Consideration of Possible Contact Between Overlapping Members

Tips & Tricks

From time to time it happens that two intersecting beams overlap at a short distance.

It is recommended to divide the two beams at the level of the crossing to realize the situation described above so that a new node is generated at these locations. If the function "Connect Lines/Members" is deactivated in the shortcut menu, it has to be applied manually for the two crossing members. They are then divided at the previously inserted node, but are still each one continuous member.

Figure 01 - Original Structure

In the next step, the two crossing members are connected by a short rigid member between the two new nodes.

Figure 02 - Structure with Inserted Member as Connection

The rigid member ideally contains a moment hinge each at the member start and member end, so that no moments are transmitted at this location.

In the last step, the following two conditions have to be defined at the connection and at the inserted rigid member:

  1. Failure under tension, i.e. in case of a lifting upper member
  2. Force transmission under compression only at contact of the two members

Both conditions can be defined at one of the two member end hinges of the rigid member as nonlinearity by using the diagram. It is necessary to open the "Edit Member End Hinge" dialog box first.

Figure 03 - Definition of Hinge Conditions

After having selected the local member axes as reference system and thus the axial release ux is activated, the diagram to the right can be selected as nonlinearity. By using the "Edit Nonlinearity of Translational Release N" button, the "Nonlinearity - Diagram - Member End Hinge ux" dialog box is opened.

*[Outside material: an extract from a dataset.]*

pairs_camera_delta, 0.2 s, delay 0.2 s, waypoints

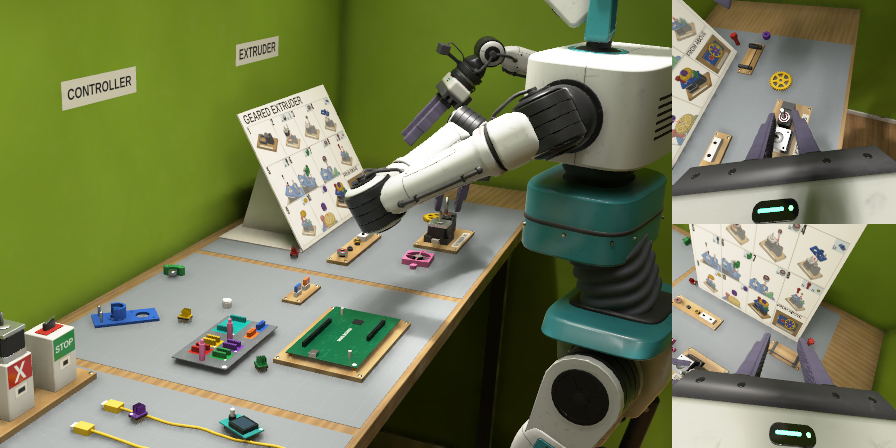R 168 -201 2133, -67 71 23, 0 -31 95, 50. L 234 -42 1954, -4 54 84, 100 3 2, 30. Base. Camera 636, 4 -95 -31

Figure 04 - Definition of Nonlinear Normal Force Hinge as Diagram

In the positive zone of the normal force, the failure under tension is defined. This means: Only the option "Tearing" (after the last step) is activated here. In the negative zone, the option "Symmetric about the origin" is deactivated first so that the following two steps can be defined:

  • 1. Normal force N = 0.000 kN, deformation -ux = 0.000 m
  • 2. Normal force N = 0.000 kN, deformation -ux in this example = -0.060 m
  • The above mentioned 6 cm of "slipping" are the distance between the top edge of the upper beam and the bottom edge of the lower beam and apply, of course, only to this example. This means that they have to be adapted according to the distance of the two beams. The respective value is determined as follows:

    ux = (length of the rigid member) - (half beam depth of top member) - (half beam depth of bottom member)

    "Stop" has to be selected as diagram after the last step so that the force has its full effect after reaching the defined deformation. The dialog boxes can both be confirmed successively with [OK].

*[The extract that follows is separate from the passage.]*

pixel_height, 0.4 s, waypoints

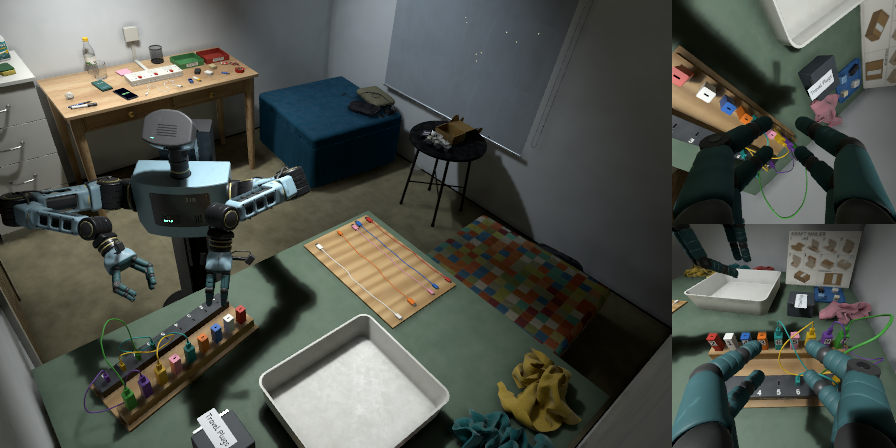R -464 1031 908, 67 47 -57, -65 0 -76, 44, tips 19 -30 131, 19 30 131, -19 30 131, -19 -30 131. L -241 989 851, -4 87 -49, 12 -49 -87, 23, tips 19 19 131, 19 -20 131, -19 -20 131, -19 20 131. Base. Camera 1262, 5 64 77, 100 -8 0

    Graphical and Numerical Control

    After having defined the nonlinearity successfully and the first results have been generated, the scaling factor has to be taken into account when having a look at the deforations (see panel, "Factors" tab, Display Factors - Deformation"). A graphical control of the defined nonlinearity is only reasonable with the display factor "1" for a possible contact of the members (compression), since an exaggerated display of the deformation may look, for example, as if the top member is bending more than the bottom member.

    Figure 05 - View Parallel to X/Y Plane: Deformation of the Structure with Display Factor 1

    Related to the original position, the deflection of the top member is, of course, always bigger than the deflection of the bottom member when the members have contact. Moreover, besides the graphical control, a check of the deformation values is recommended to ensure that the corresponding nonlinearity has been defined correctly. If both members have contact, the following applies:

    (Deformation of the top member) - (amount of the defined slippage ux) = (deformation of the bottom member)

    A corresponding compression normal force should be assigned to the rigid member in case of a contact of both beams. The corresponding option has to be activated in the Display navigator (see FAQ 002080).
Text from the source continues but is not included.